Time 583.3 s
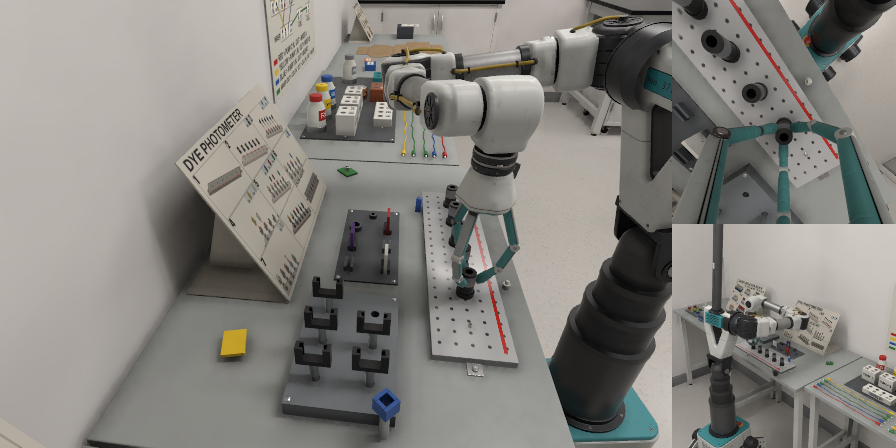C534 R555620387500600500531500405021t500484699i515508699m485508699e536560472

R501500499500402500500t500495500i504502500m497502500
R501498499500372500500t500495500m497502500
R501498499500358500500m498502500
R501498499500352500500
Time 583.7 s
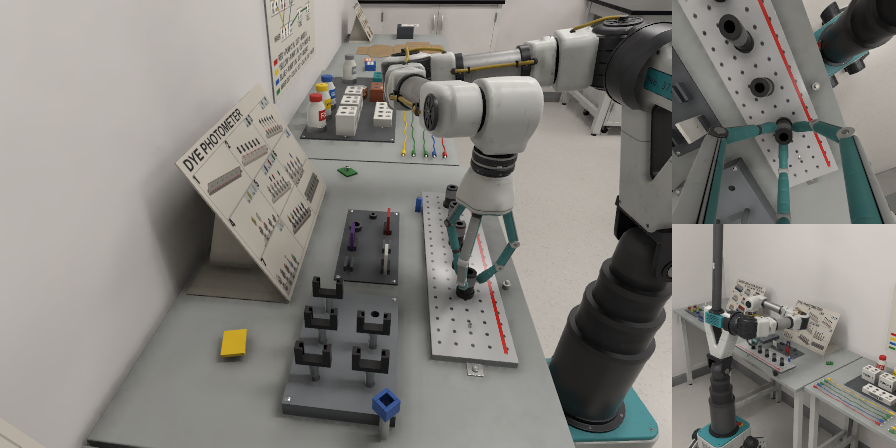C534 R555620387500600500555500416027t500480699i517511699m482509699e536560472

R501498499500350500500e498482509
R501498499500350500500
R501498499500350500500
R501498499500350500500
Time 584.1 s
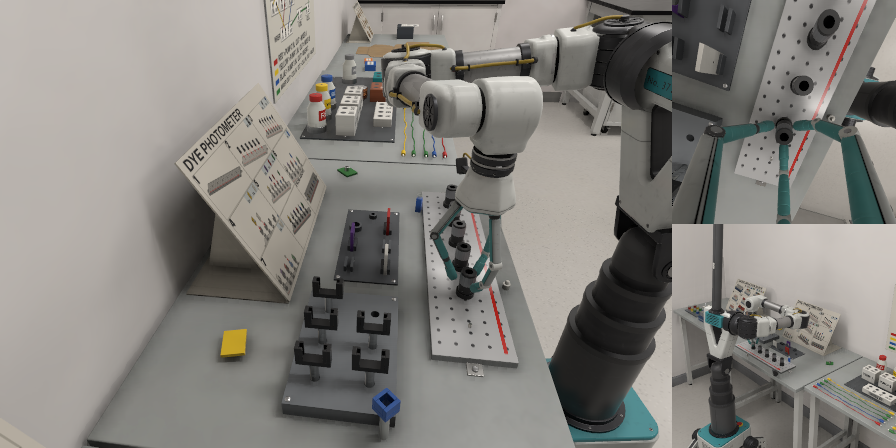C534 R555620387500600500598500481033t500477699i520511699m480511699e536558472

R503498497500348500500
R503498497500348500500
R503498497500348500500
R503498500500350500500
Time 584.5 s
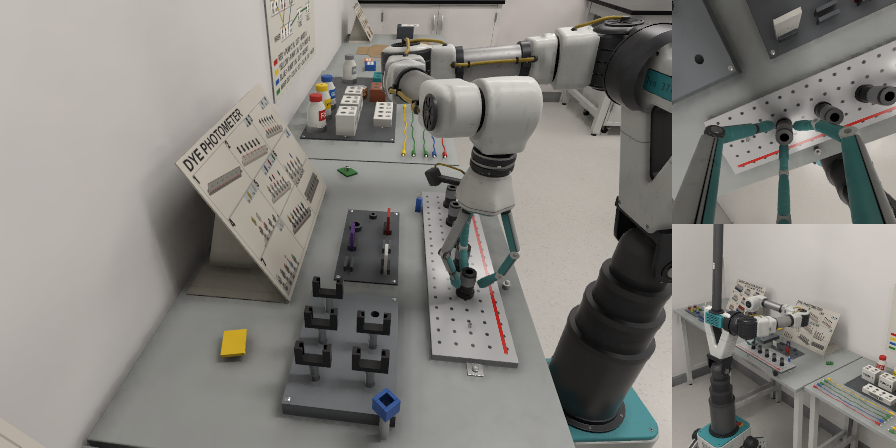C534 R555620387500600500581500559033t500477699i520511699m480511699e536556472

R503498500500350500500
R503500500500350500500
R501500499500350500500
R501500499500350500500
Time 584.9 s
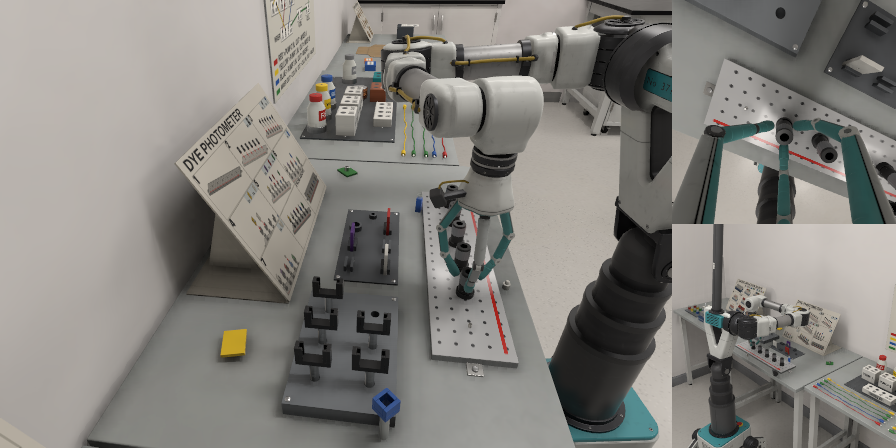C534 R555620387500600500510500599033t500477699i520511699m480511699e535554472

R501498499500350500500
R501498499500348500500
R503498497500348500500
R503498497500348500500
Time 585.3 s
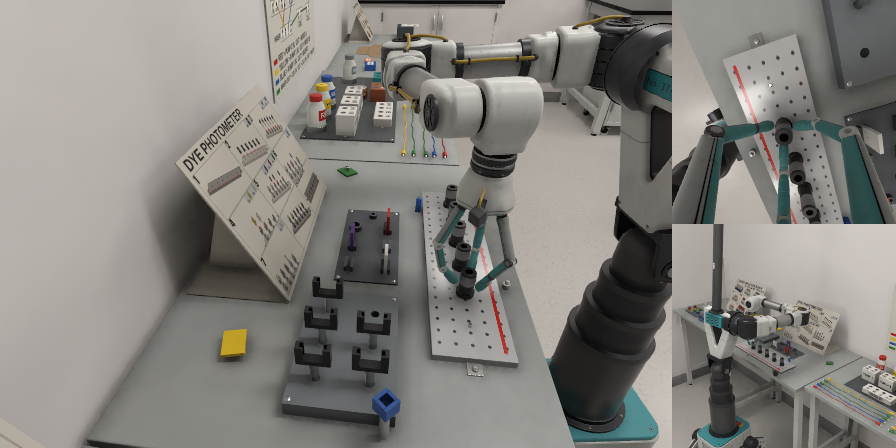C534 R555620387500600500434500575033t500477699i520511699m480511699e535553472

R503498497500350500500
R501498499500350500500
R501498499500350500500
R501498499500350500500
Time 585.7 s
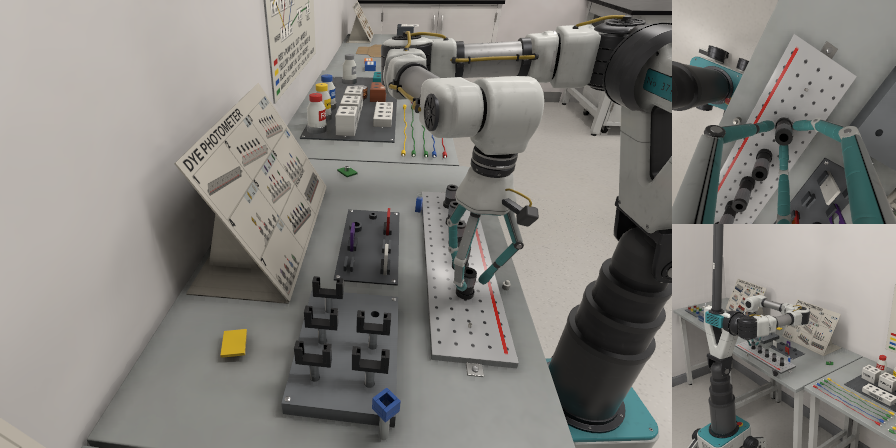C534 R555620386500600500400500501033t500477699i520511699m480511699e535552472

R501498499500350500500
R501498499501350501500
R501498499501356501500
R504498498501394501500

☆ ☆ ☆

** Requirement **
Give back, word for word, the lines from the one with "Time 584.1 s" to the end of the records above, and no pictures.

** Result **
Time 584.1 s
C534 R555620387500600500598500481033t500477699i520511699m480511699e536558472

R503498497500348500500
R503498497500348500500
R503498497500348500500
R503498500500350500500
Time 584.5 s
C534 R555620387500600500581500559033t500477699i520511699m480511699e536556472

R503498500500350500500
R503500500500350500500
R501500499500350500500
R501500499500350500500
Time 584.9 s
C534 R555620387500600500510500599033t500477699i520511699m480511699e535554472

R501498499500350500500
R501498499500348500500
R503498497500348500500
R503498497500348500500
Time 585.3 s
C534 R555620387500600500434500575033t500477699i520511699m480511699e535553472

R503498497500350500500
R501498499500350500500
R501498499500350500500
R501498499500350500500
Time 585.7 s
C534 R555620386500600500400500501033t500477699i520511699m480511699e535552472

R501498499500350500500
R501498499501350501500
R501498499501356501500
R504498498501394501500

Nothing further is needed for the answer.